In an article about Deus Ex: Human Revolution and the use of augmentations to make your main character, a gritty Adam Jensen, more badass, I've talked about the embodied machine metaphor that is pretty stereotypical for characterizing masculinity: masculine bodies are depicted as machines, created for the perpetuation of extreme and perfect violence. In a lot of ways, this is what Alan's clone represents: an idealized, scientifically-constructed killing machine that is younger, faster, stronger, and more calculating than the original Alan. This type of masculinity is a technology in and of itself, culturally manufactured to be the pinnacle of strength and power. In the same way that we can think of the ideal of femininity as a manufactured construct (through cosmetics, for example), some stereotyped ideals of masculinity can be thought of as technologies of violence and power.

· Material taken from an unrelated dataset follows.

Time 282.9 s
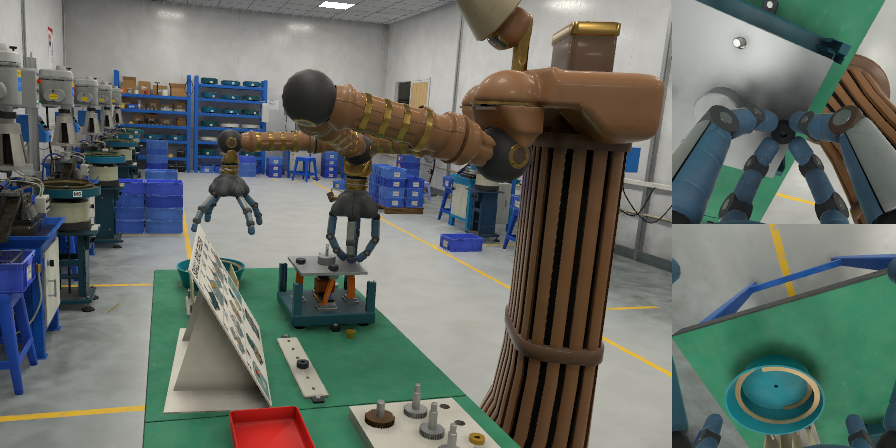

This is why it's so crucial that Alan is portrayed as weak. He has a bad heart, he's out of practice, he let love get in the way. He's an older man haunted by his youth...which happens to be trying to kill him and to take his place, a la Highlander. (There can be only one.) But with Clone-Alan there is the sense that this type of mechanization, this perfection of violence, is wrong. Rather than making him a force to achieve good and topple embodied gendered distinctions (like in Deus Ex), the Clone-Alan is dehumanized in a way that makes him monstrous. It is his perfect performance of the hitman that makes Clone-Alan such a good antagonist, and it is Alan's failure at performing this trope that makes him the sympathetic and realistic protagonist.

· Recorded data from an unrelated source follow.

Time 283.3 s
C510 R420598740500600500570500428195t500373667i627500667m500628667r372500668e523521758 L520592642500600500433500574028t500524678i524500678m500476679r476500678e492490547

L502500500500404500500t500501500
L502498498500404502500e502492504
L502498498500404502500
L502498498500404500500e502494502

The narrative also plays with the damsel in distress trope, but even that's acknowledged as a set-up, as Clone-Alan tells her: “time to perform, little dancer.” Clone-Alan is controlling, manipulating, showing that when it comes to this script, everyone has a part and follows it accordingly. This is what gender performativity is, in part: we have ingrained cultural expectations of how we should look or act according to our sex and these manifest in stereotyped gender attributes. It's shockingly perfect that Alan's girlfriend is a ballerina, a fairly feminized character, who is victimized by Clone-Alan, the genetically-manufactured killing machine. By being right in line with the script, Dancer is able to illustrate the starkness of these stereotypes in contrast with each other. Take Alan's bloodied figure in the snow after he's shot, which takes the form of a ballerina en pointe: Alan's wound (and visual alignment with the feminine character) is supposed to emasculate him, but instead it re-positions him as the realistic hero. It is a re-branding of how the hero is represented, by shifting the connotations of how the masculine is viewed.

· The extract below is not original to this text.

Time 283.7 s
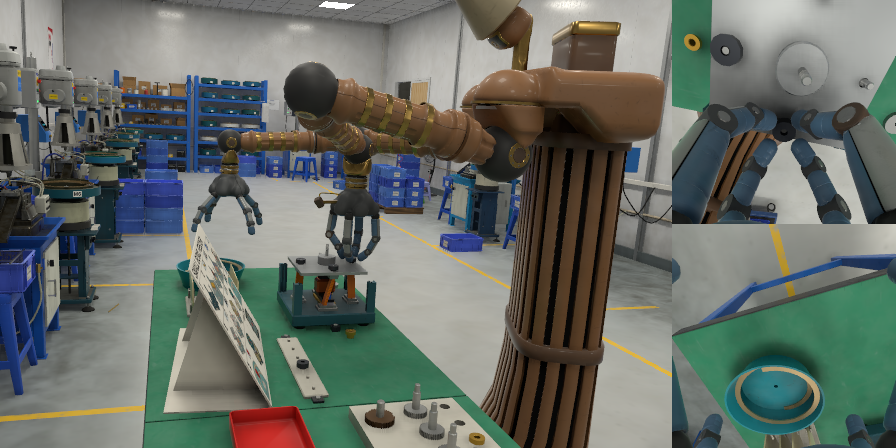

Dancer weaves such an enticing tale, outlining typical gendered scripts people perform on a daily basis. The cloning to make “super soldiers” isn't new either. In fact, most of Dancer is fairly familiar and old-hat: these are tropes and a story-line we know, and that's what made it so interesting for me in terms of gender performance: in its familiarity, it is able to tackle ingrained gendered characteristics and how we perform them. Clone-Alan is constantly making bad performing remarks to Quinn (and out loud to Alan, who cannot possibly hear him no matter what type of clone-bonding mechanic out there). Gender performativity is operating beneath the surface of all representation, and works like Dancer create an opening to view these tropes as cultural constructs, rather than innate attributes.